Positional vertigo or BPPV is a crystal displacement from the saccule or utricle that ends up in the sensing organ called the semicircular canal. Check out this video from a group of ENT’s in Virginia for a great explanation of positional vertigo.
In our practice we see positional vertigo clients from all ages, from teenagers to seniors. These pictures show otoconia or otolith crystals intact and another closer view showing fracture lines. Trauma and age can cause this. Notice the variability in size as well. (Adopted from Jang et al 2006)
Head injury or whiplash can create fractures in the Otolith crystals. Over time pieces of the otolith can break off. If they stay in the vestibule then there are no symptoms. If they end up in the semicircular canals then vertigo can occur.
The Cause of Vertigo
When our head stops moving the endolymph or fluid in our semicircular canals settles. The sensing organ, the cupula, stops its deflection telling the brain that there is no longer any acceleration changes to the head.
What happens next is the cause of vertigo.
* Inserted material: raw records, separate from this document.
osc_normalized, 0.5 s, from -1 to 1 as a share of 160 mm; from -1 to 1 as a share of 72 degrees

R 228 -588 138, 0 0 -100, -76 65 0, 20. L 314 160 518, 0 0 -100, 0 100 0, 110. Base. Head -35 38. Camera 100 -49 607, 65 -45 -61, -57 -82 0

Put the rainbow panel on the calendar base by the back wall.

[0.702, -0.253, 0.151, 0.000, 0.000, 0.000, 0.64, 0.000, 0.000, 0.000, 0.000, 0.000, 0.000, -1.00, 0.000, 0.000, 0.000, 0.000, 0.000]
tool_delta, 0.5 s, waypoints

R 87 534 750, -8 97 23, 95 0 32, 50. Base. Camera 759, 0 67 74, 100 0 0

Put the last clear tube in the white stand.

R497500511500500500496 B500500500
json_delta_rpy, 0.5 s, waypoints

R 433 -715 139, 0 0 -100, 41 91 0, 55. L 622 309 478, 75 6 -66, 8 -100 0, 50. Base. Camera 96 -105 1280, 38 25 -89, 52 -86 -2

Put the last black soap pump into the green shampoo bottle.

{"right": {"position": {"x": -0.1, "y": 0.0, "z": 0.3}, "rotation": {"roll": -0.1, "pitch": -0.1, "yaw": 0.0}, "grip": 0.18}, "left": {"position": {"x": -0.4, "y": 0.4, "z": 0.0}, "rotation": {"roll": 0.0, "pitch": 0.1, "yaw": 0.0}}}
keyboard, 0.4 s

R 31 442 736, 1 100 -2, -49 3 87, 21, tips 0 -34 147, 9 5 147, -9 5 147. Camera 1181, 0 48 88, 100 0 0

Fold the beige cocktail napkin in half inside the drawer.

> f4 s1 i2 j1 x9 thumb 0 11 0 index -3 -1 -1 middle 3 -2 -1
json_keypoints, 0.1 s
A crystal starts to sink stimulating the cupula or sensing organ of it’s canal to fire while the other 5 canals are telling the brain that there is no movement of the head. It is this abnormal information that causes vertigo. The cool thing is this! As we continue to stimulate the cupula we see a blunting of the cupular response. A lot of cases of vertigo get better week by week without treatment as our vestibular nuclei shift their input to ignore this problem creating a unilateral vestibular hypo-function.
This can be helpful but does not ‘fix’ the problem.
How to fail with your vertigo treatment
If you are unsure of the canal or side (remember there are 3 on each side) you can shift the crystal further down the semicircular canal, getting it stuck. You or your patient will feel better but not fully, and now this problem is more difficult to find and to treat. It will also return and can cause other symptoms in the meantime.
Treatments that will NOT treat positional vertigo are a Brandt-Daroff exercise as well as Gyrostim. These treatments do not follow the physics of moving a small crystal in a curved, fluid filled tube. I especially love Dr. Chang’s, Dr. Christopher Chang, ENT comments on treatment of positional vertigo. If you do not properly position the canal in a dependent position with gravity and allow the crystal to fall and settle your treatment “will fail”. Head position is CRITICAL in treating positional vertigo.
If your position changes of the head are too slow then the crystal settles back where it was.
A lack of liberating maneuvers for an anterior canal or horizontal canal problem will fail to clear a crystal. These maneuvers are necessary to successfully treat these canals.
Reasons why positional vertigo treatments fail
The Wrong Canal or Side
The Wrong Treatment - Gyrostim
Poor Technique
It's Not Positional Vertigo
Tips for success
Head position is critical in treating vertigo
Know which canal and side as each treatment needs to be specific to the involved canal
Most horizontal and anterior canal positional vertigo problems are ‘sticky’ and require liberating techniques. Without them treatment fails to work.
Maybe the dizziness is coming from a vision or neck problem? Or a combination of these systems?
So you have a vertigo patient in your clinic…what do you do?
- Do the Dix Hallpike Test
- Look for nystagmus
- Treat the most symptomatic side with an Epley maneuver (Over half of positional vertigo problems are a posterior canal. Play the odds!)
- Hold each position 45 seconds (30 – 60 seconds) with quick head turns
- Give instructions of sleeping more upright over the next two nights
- If this doesn't work? Get imaging!